Model-Driven Mesh Adaptions control the AMR based on specific requirements of physics models. Simcenter STAR-CCM+ models automatically provide automatically the adaption criteria.
Currently the following options are available:
- Free Surface Mesh Refinement, which refines the free surface separating two phases to avoid smearing of the interface. This criterion is used in conjunction with the VOF multiphase model. This criterion is only valid when the Volume of Fluid (VOF) model is selected in the physics continuum.
- Lsi Mesh Refinement, which is a mesh adaptation method for resolving the interface between phases. This criterion is designed to handle the sharp interface between phases. Lsi Mesh Refinement refines the cells near the interface between phases to improve the mesh resolution. This criterion is available when the Large Scale Interface Detection multiphase interaction model is selected in a Eulerian Multiphase (EMP) simulation.
- Overset Mesh Refinement, which adapts the cell size of a lower priority region to the cell size of a higher priority region to improve the quality of overset interpolation. In the case of one background region and one overset region, the cells of the background region are refined according to the overset region. This criterion is only valid after the creation of at least one overset interface.
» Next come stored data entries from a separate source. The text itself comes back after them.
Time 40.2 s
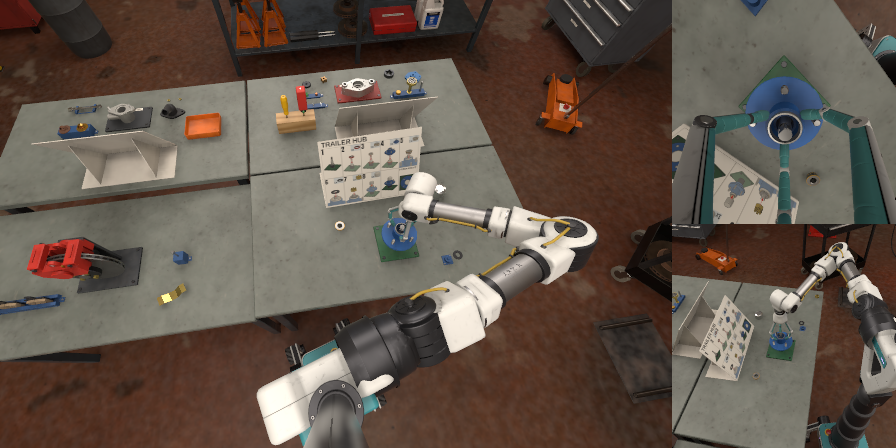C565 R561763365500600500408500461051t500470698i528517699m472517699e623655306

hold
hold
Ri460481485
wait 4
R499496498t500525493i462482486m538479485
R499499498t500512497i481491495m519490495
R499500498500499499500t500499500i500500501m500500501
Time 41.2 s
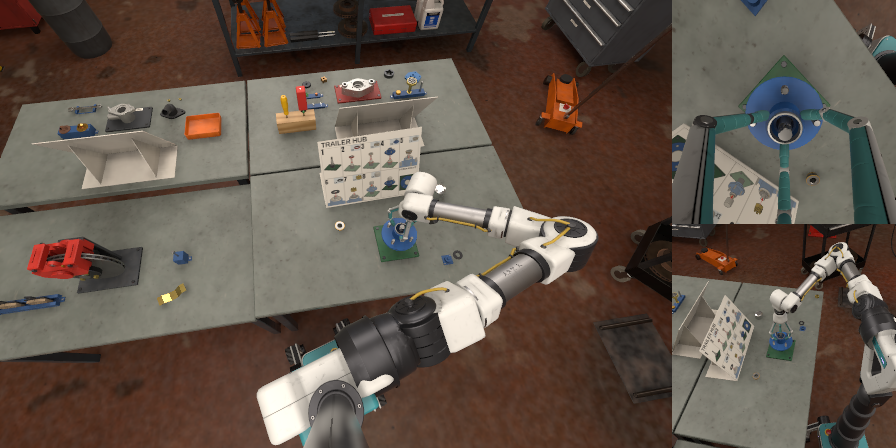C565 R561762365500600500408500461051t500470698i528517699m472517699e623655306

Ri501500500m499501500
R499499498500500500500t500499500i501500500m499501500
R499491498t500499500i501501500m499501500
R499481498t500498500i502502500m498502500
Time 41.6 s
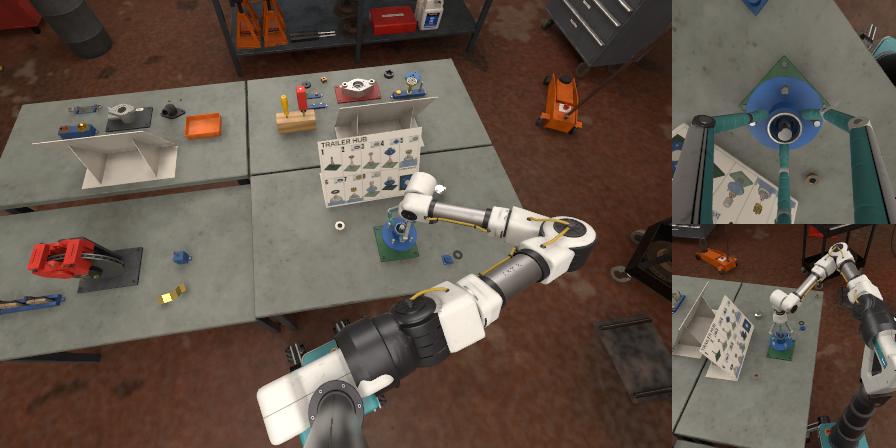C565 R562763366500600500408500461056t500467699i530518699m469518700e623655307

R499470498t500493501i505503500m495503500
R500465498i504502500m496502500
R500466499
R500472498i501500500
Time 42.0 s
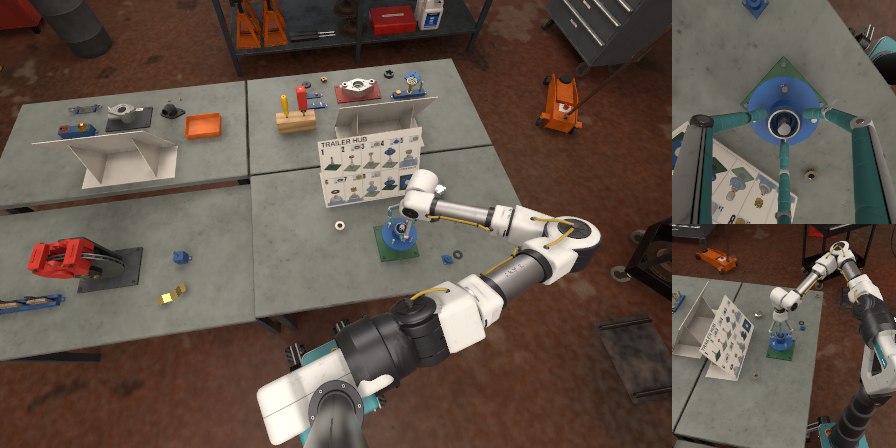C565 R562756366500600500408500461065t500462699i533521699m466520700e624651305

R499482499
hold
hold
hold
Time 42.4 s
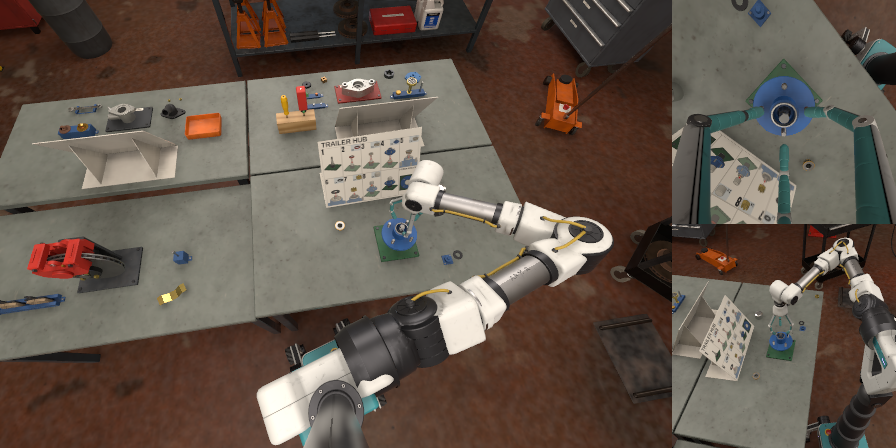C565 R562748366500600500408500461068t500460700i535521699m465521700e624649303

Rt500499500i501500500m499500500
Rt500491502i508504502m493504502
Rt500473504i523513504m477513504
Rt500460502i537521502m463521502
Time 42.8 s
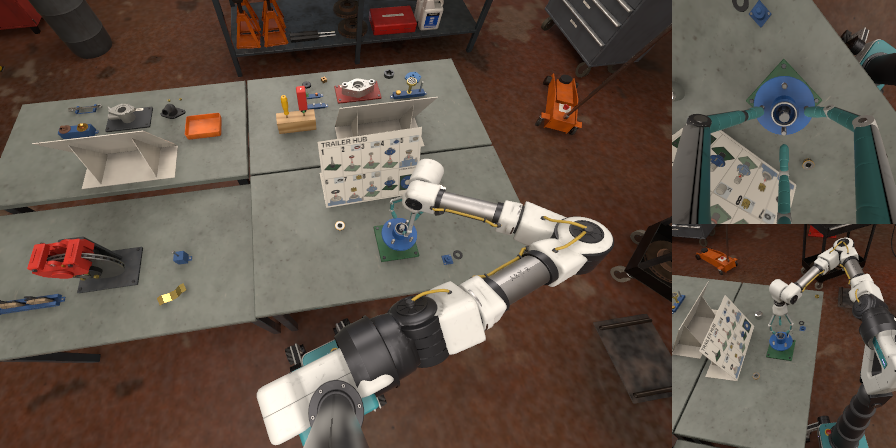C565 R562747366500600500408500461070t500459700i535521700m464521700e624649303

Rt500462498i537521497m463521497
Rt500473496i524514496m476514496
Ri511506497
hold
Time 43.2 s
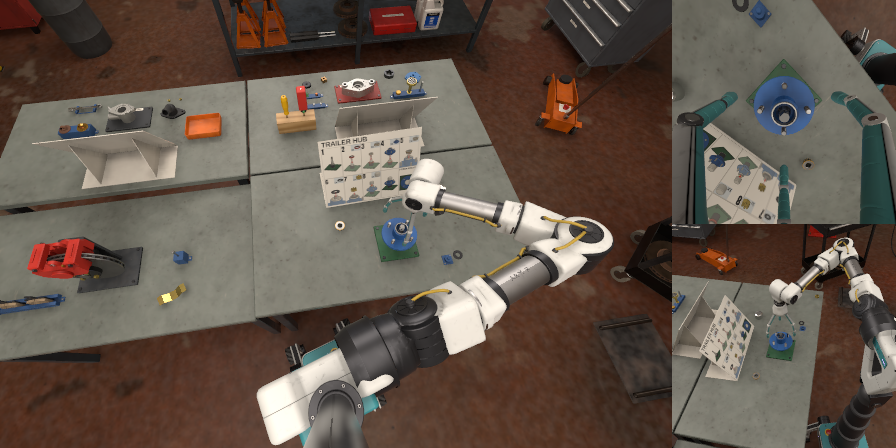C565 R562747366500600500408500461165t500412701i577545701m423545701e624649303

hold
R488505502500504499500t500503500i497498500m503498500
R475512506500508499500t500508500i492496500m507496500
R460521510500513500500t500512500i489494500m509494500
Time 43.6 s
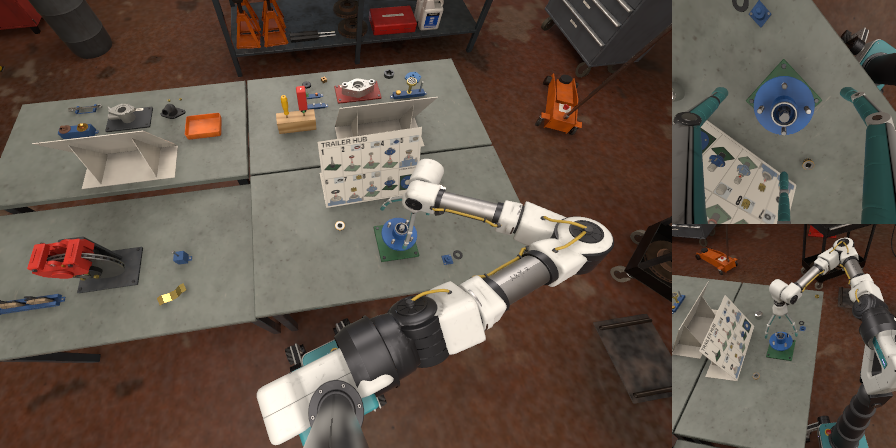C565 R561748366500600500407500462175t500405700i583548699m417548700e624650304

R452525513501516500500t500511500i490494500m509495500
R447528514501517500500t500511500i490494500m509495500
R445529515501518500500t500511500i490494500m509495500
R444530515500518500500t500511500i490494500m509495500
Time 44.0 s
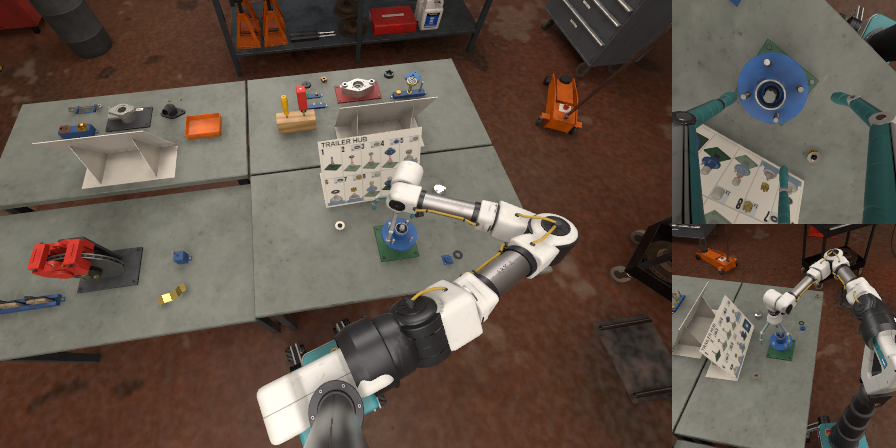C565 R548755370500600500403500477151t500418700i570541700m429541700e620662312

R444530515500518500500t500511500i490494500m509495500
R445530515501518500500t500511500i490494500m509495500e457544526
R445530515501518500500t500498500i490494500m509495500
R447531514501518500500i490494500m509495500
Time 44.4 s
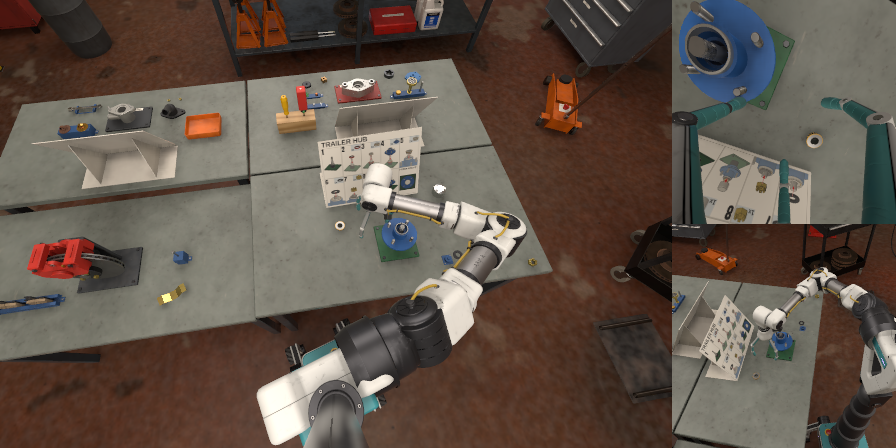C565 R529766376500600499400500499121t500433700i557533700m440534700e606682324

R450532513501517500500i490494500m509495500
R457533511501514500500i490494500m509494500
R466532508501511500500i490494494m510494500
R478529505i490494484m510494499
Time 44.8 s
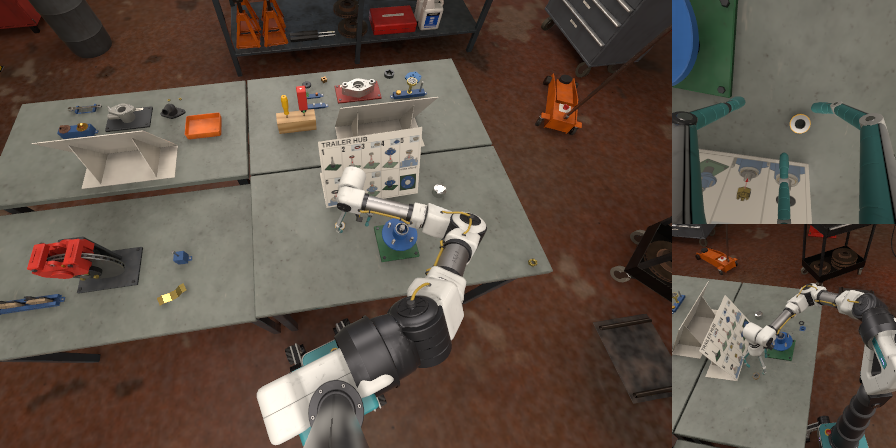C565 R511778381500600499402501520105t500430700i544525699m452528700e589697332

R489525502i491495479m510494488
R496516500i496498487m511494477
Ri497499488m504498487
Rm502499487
- Mesh Adaption for Reacting Flows, which adapts cells in flame regions by either refining cells in which the second gradient of combustion scalar fields (see Variables) is above a given tolerance, or coarsening cells in which the second gradient of combustion scalar fields is below another specified tolerance. This criterion is only valid after a combustion model is selected.
- Virtual Disk Mesh Refinement, which refines the underlying finite volume mesh to capture the virtual disk properties.
- Topology Physics Mesh Adaption, which is a mesh adaption method associated with topology optimization. This criterion defines the mesh refinement of the solid-fluid interface based on the gradient of the material indicator field. Topology Physics Mesh Adaption is only available when the Adjoint Flow with Topology Optimization models are selected in the physics continuum.